One thing that immediately strikes me is how more complex the logical diagram is compared to the physical. That’s because the logical shows (some of) the virtualization which is taking the burden of the complexity away from the physical – physical is now much, much more simple. In the (bad) old days, the alternative would have been true with the logical would have been simpler than the physical (one-to-one mapping between OS and hardware), which would have push the complexity to physical in a Spaghetti Junction of blades, cards, ports and cables.

So it seems we have swapped on piece of complexity (physical) for another (virtual/logical). THAT’S FANTASTIC NEWS!

If the complexity is logical, and remember you can make UCS really simple by not exploiting the virtualization (why?!), then it is so much easier to manage: click, drag, CLI – all logical human-computer interactions from the comfort of your office/home instead of time in the cold, remote, lonely, noisy data center. Even better – the less people moving cables in the data center = less mistakes = less outages = higher availability AS LONG AS you use good process and Role Based Access Controls (RBAC) on your now-mostly-logical operations. If you leave everything open as default, then you might as well unlock the doors of your data center and put “Come in and toy with me” on your production systems.

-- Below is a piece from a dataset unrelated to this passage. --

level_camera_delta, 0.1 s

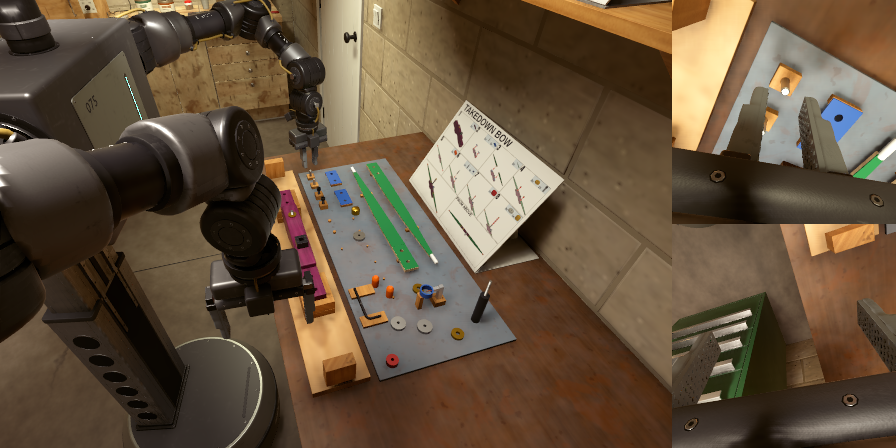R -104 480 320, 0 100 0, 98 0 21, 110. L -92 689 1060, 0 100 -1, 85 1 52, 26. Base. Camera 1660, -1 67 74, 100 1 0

But most important of all (and if you know anything about me, you can probably guess what’s coming next), because it is logical it lends itself to efficient, effective and well governed operations – if used right! If the managed configuration (ie. the bits the engineers manipulate) is logical, it can be manipulated in a repeatable, predictable manner by removing repetitive human manual labour with aggregated, automated procedures. An example: the reconfigure/deployment of blades in UCS using server profiles… it’s all there in XML: replay that codified XML config to the UCSM in the Fabric Interconnect in production, and you have a much higher chance of success (because you are repeating a successful change on a known entity – unless your production system is a victim of poor change/governance – don’t go there!).

So, the moral of the story is this: pick up your pen and stand at the whiteboard with your VMware, EMC and Cisco colleagues and really understand how each component interacts, and how that affects the total system (e.g. how would a vSwitch team of IP-Hash work with vNICs and Pinning in the UCS?). Work it out on the board and on paper, do paper test runs, then when you finally get to the console, please start simple with the most simple configuration (no virtualization) and get used to it. Then build up the (logical) complexity – remember, “wire once and walk away” is the tagline for UCS and it’s true. Plug it in, and walk out of the data center: everything else can be done via UCSM. Let me repeat one piece of advice again: (a) understand each component’s interaction, but (b) understand the behavior of the total system. <– an example is, if you use UCS pinning, what is the impact on virtual switches?

And if you get it wrong, which we all do in the pursuit of knowledge and the best system, you can start again (because it’s logical). I’m going to work out some more pictures and post them this week. I’m loving UCS already, and it’s only been two days. GAME ON!